If I do that, it times out. I've added TOP 100, to at least have some result, but still takes too long to load 4 pages of 25 records each to display.

Here is how I open the record set:
Code:
	SQL = "SELECT TOP 100 QuarID, EmailFrom, EmailTo, Subject, MsgDate, MsgID "
	SQL = SQL & "FROM tblQuarantine "
	SQL = SQL & "WHERE " & EmailToAddresses & " "
	SQL = SQL & "ORDER BY " & order_by
	  set rs = Server.CreateObject("ADODB.Recordset")
	  rs.CursorLocation = 3
      rs.Open SQL , conn,adOpenKeyset,adLockOptimistic


   if Request("nItemsPerPage") = "" then
     If SummaryShowMaxPerPage <> "" then
       nItemsPerPage = SummaryShowMaxPerPage
     else
       nItemsPerPage = 25
     end if
   else
     nItemsPerPage = Request("nItemsPerPage")
   end if
   ' Set the page size of the recordset
   rs.PageSize = nItemsPerPage
   ' Get the number of pages
   nPageCount = rs.PageCount
   nPage = CLng(Request("nPage"))
   If nPage < 1 Or nPage > nPageCount Then
  	nPage = 1
   End If

   If NOT rs.EOF and not rs.BOF then
      rs.MoveFirst
      rs.AbsolutePage = nPage

		While Not (rs.EOF or rs.AbsolutePage <> nPage)
'.... displayed records go here
			rs.MoveNext
		Wend

Anyone any ideas to what could help speed this up a lot?
It is for display only, no editing needed at all.
 
have you tried putting the query into a stored procedure?

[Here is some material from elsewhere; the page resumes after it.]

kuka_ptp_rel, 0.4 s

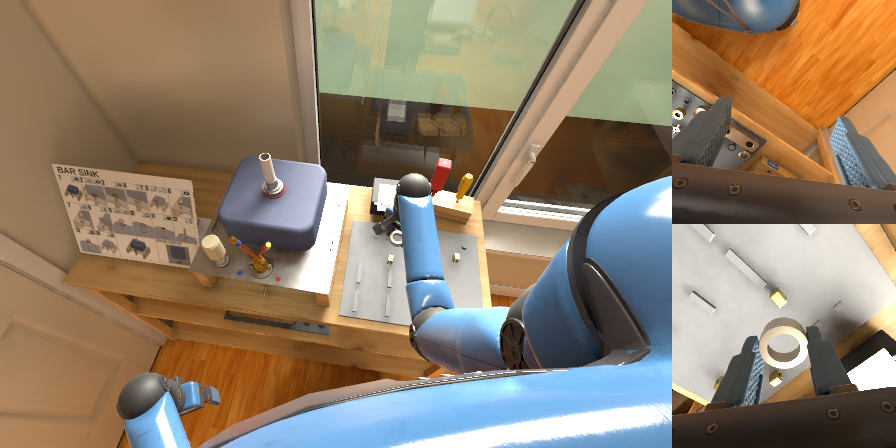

1.2 Million records is a lot and you should expect performance issues..calling a stored procedure may speed it up.

The other thing you can do is adding an auto increment unique key and indexing it. Your query would then select all where unique_key < 26 (returns the first 25 records) and select all where unique_key > 25 and unique_key < 51 returns the next 25 (and so on)




--------

GOOGLE is a great resource to find answers to questions like "how do i..."


--------
 
stored procedure vs. ad hoc query will probably not make a noticeable difference. My guess is.... you have an index problem. More specifically, this query probably cannot use any existing indexes on the table.

To get better help, I would encourage you to post the query after the variables are replaced in the SQL string. This will make it easier to advise you on missing indexes.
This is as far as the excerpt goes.